Versus what we want to believe, what is reality? Have you studied history, or do you only know what our government-run schools want you to know?

I discovered the video below at Catholic Online.

In the video, Raymond Ibrahim (Middle East specialist and Associate fellow, Middle East Forum) testifies before the Tom Lantos Human Rights Commission in the House of Representatives.  Ibrahim makes the point that we have a naive, politically corrected notion of how Islam spread.

During a search, I discovered the video above in this article: Persecution of Christian Copts in Egypt on Rise as Muslim Brotherhood Consolidates Power. Here is how that article begins.

President Mursi said he was going to be the president of all Egyptians, including the Copts. As we watch events unfold in Egypt, we have to ask ourselves, was that just a big lie, a ruse to gain power and Islamize Egypt? Does President Mursi mean to govern the Copts as a free and equal people or as the dhimmi class? Some Copts fear a return to the days of the dhimmi class and the jizya tax, as Islamist groups seem emboldened since the Muslim Brotherhood’s rise to power. (continue here)

What direction will Egypt take? That depends upon the prejudices of the Egyptian people. At one time, many Americans believed in a peculiar institution called slavery. So some people owned slaves, and our government enforced the “right” of slave owners to own such “property.” What do Egyptians believe about the rights of non-Muslims? Only time will tell.

Thus far the news is confusing. Today some people held a demonstration against the Muslim Brotherhood in Egypt, and that demonstration appears to have been relatively quiet. The Egypt opposition take to the street, clash with president’s supporters from The Christian Science Monitor reports the following:

Opponents of Egypt’s president scuffled with his supporters on Friday during a demonstration that was billed as a test of Mohamed Mursi’s popularity on the street but which managed to muster only modest numbers against his rule.

After months of turmoil and bloodshed, Egypt’s streets have calmed since Mursi’s June election that ended 60 years of rule by military men, a relief to Egyptians and the West, wary of instability in a nation that has a peace treaty with Israel.(continued here)

Assuming The Christian Science Monitor has the story right, the demonstrations largely fizzled, and that is good news. Is it? I don’t know. Because of what the people in charge of Egypt say they believe, how much reason do we have to trust them?

Consider this truly strange report from the AP, Thousands rally against Egypt’s Islamist president. In this report the news is absurdly secularized. If the Muslim Brotherhood did not call itself the Muslim Brotherhood, the report would contain no reference to religion. As it is, because of the Muslim Brotherhood, the AP cannot avoid using the term “Islamist.”

Several thousand Egyptians rallied Friday in the first significant protests  against the country’s Islamist President Mohammed Morsi, accusing him and his  Muslim Brotherhood group of trying to monopolize power.

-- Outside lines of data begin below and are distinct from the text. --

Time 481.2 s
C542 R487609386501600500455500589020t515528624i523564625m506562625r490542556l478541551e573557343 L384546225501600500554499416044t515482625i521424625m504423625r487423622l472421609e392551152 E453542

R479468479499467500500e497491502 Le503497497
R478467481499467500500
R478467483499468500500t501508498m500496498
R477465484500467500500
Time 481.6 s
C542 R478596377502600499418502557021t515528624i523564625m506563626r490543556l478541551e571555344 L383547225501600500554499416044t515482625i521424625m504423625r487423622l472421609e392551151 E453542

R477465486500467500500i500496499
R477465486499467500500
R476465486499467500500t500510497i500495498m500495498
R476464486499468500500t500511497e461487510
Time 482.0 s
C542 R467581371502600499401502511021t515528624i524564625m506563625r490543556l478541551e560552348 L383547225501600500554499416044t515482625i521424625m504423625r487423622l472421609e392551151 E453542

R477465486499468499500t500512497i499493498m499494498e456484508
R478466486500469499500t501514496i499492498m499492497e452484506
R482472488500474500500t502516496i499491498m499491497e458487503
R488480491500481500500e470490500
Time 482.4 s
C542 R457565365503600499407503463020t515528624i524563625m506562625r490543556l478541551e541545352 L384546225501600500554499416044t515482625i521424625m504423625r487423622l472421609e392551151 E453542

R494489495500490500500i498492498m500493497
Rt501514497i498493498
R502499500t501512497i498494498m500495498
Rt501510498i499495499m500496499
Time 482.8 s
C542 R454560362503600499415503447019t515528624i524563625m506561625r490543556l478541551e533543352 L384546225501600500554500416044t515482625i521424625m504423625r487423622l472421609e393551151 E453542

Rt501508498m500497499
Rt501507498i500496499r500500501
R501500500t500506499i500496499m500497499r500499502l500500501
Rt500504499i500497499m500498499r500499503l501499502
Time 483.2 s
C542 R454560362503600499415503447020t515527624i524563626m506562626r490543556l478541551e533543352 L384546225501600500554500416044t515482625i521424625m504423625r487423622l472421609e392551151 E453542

The main protest in Cairo, which began in the capital’s landmark Tahrir  Square and marched to the presidential palace from several locations, drew a  fall smaller turnout than the mass demonstrations that helped topple Morsi’s  predecessor, Hosni Mubarak, or the later rallies against the council of generals  that took power after Mubarak’s fall. (continued here)

Reuters provides a similarly secularized report in Scuffles as Egyptians challenge Mursi.

Remember the news report about Tea Party rallies in this country. Remember how our news media covered it. If we had relied upon our mass media, how many would have expected the power to shift in Congress as in did in the last election?

Can the people whose job it is to provide us news be trusted? Apparently not.